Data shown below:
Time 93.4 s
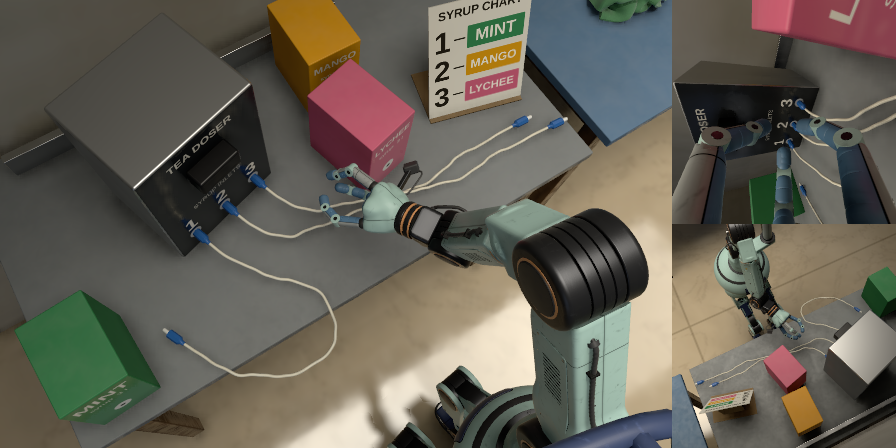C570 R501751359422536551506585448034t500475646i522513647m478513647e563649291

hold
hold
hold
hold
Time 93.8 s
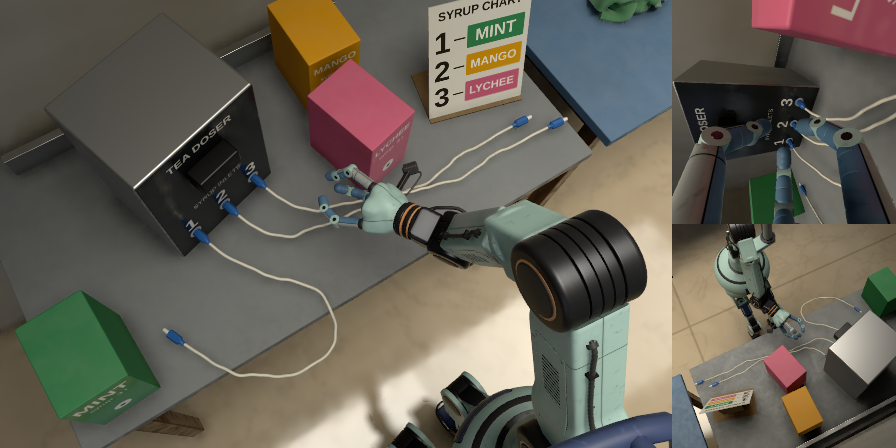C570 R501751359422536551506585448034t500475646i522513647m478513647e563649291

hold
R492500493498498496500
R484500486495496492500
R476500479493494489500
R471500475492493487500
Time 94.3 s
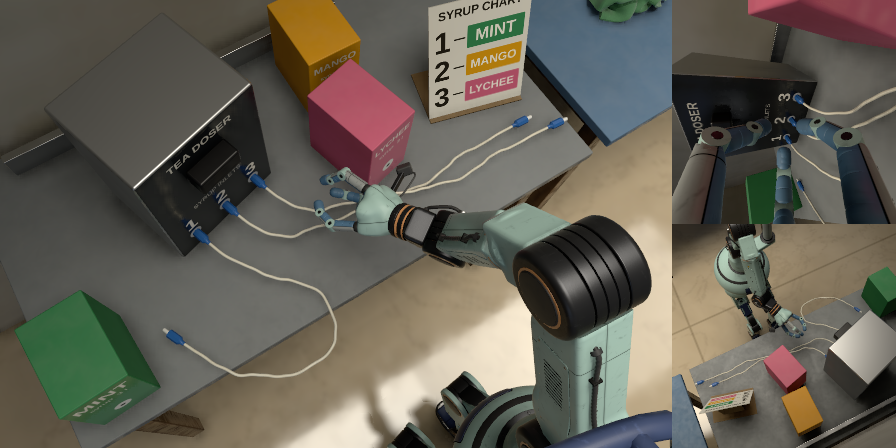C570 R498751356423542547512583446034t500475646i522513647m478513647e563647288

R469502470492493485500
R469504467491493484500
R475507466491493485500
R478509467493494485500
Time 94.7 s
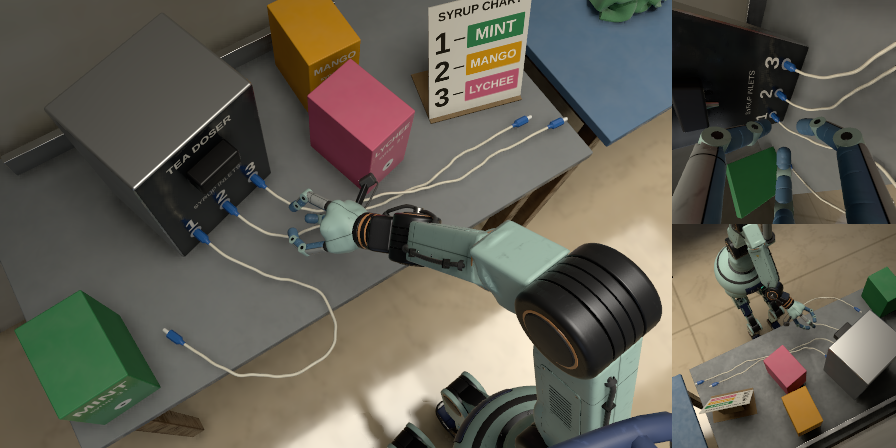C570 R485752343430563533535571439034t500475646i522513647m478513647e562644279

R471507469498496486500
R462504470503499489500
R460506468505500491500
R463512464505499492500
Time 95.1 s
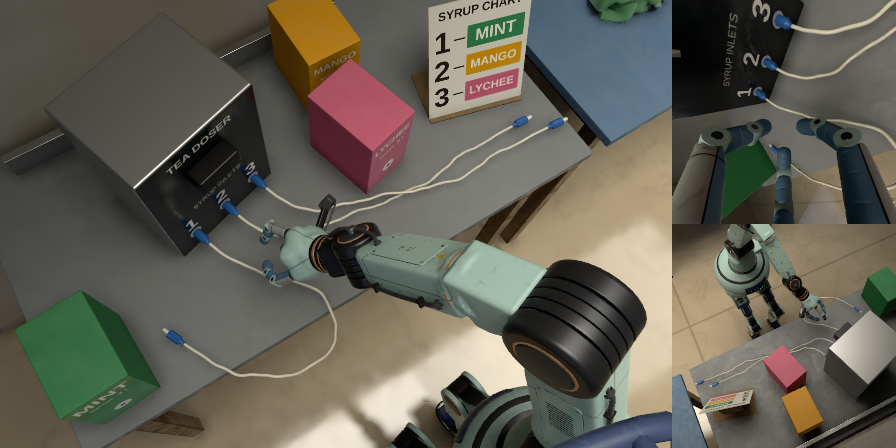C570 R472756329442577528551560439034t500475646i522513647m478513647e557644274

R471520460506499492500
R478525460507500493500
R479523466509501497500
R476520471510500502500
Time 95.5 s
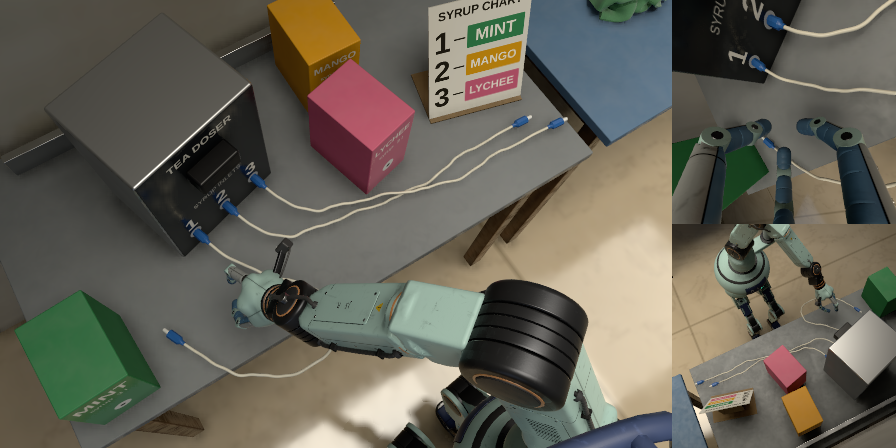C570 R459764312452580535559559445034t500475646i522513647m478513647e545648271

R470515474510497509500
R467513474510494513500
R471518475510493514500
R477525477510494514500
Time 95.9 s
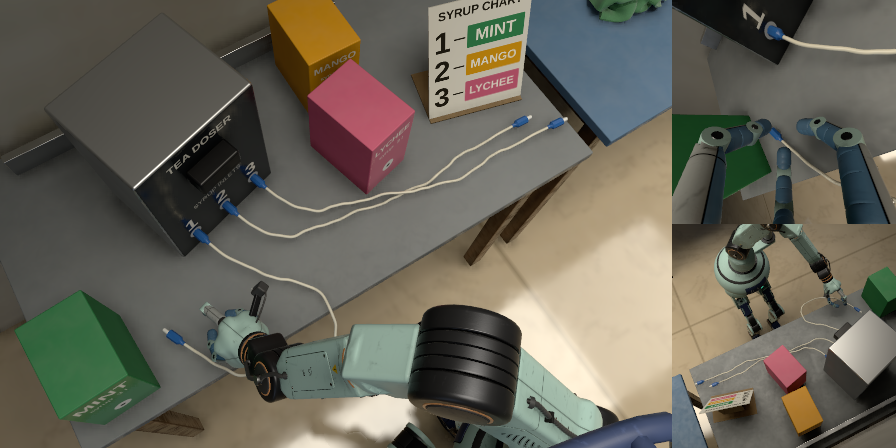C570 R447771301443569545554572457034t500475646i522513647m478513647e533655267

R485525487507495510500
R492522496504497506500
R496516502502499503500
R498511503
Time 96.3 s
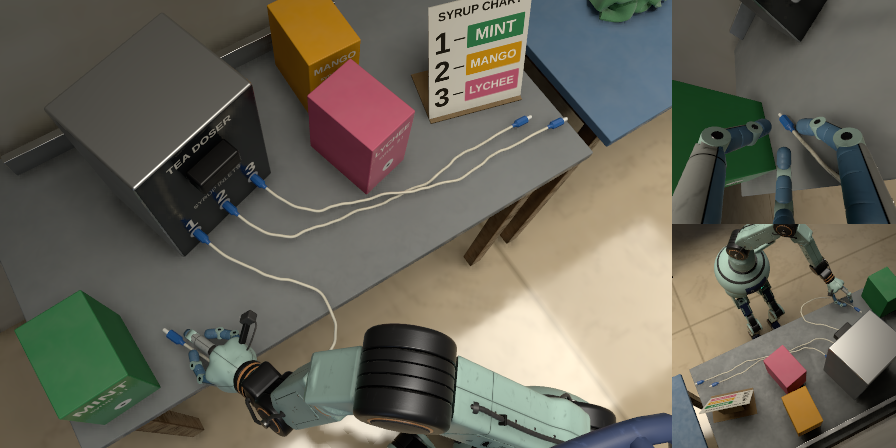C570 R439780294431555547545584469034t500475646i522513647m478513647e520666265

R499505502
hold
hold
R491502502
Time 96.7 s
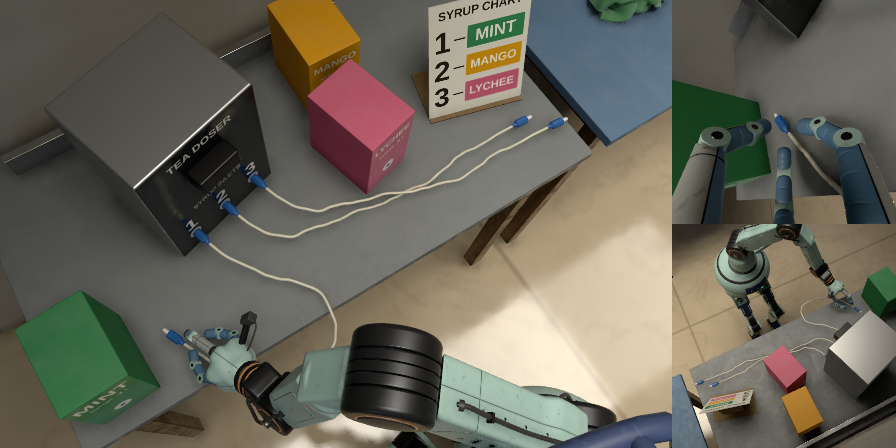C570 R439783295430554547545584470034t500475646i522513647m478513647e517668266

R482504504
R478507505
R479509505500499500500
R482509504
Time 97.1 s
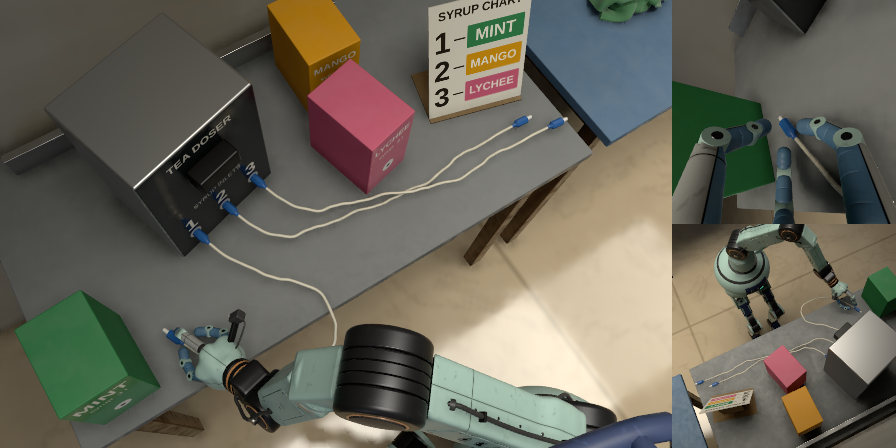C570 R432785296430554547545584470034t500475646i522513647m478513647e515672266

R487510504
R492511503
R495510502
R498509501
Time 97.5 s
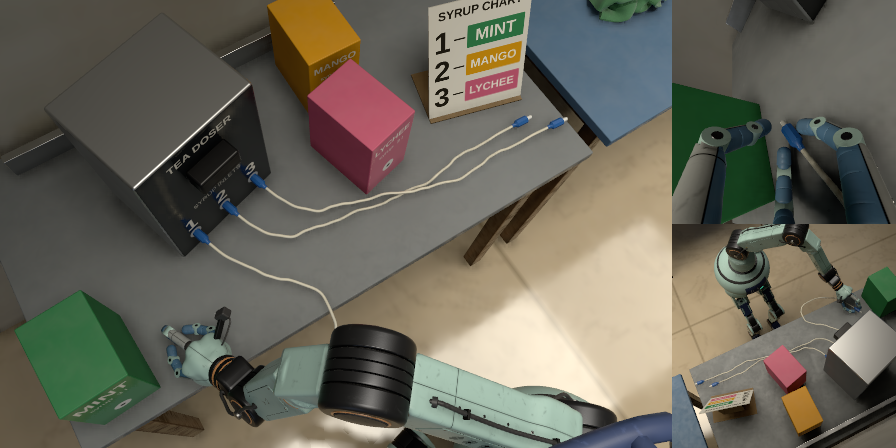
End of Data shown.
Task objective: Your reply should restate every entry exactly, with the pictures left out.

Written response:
Time 93.4 s
C570 R501751359422536551506585448034t500475646i522513647m478513647e563649291

hold
hold
hold
hold
Time 93.8 s
C570 R501751359422536551506585448034t500475646i522513647m478513647e563649291

hold
R492500493498498496500
R484500486495496492500
R476500479493494489500
R471500475492493487500
Time 94.3 s
C570 R498751356423542547512583446034t500475646i522513647m478513647e563647288

R469502470492493485500
R469504467491493484500
R475507466491493485500
R478509467493494485500
Time 94.7 s
C570 R485752343430563533535571439034t500475646i522513647m478513647e562644279

R471507469498496486500
R462504470503499489500
R460506468505500491500
R463512464505499492500
Time 95.1 s
C570 R472756329442577528551560439034t500475646i522513647m478513647e557644274

R471520460506499492500
R478525460507500493500
R479523466509501497500
R476520471510500502500
Time 95.5 s
C570 R459764312452580535559559445034t500475646i522513647m478513647e545648271

R470515474510497509500
R467513474510494513500
R471518475510493514500
R477525477510494514500
Time 95.9 s
C570 R447771301443569545554572457034t500475646i522513647m478513647e533655267

R485525487507495510500
R492522496504497506500
R496516502502499503500
R498511503
Time 96.3 s
C570 R439780294431555547545584469034t500475646i522513647m478513647e520666265

R499505502
hold
hold
R491502502
Time 96.7 s
C570 R439783295430554547545584470034t500475646i522513647m478513647e517668266

R482504504
R478507505
R479509505500499500500
R482509504
Time 97.1 s
C570 R432785296430554547545584470034t500475646i522513647m478513647e515672266

R487510504
R492511503
R495510502
R498509501
Time 97.5 s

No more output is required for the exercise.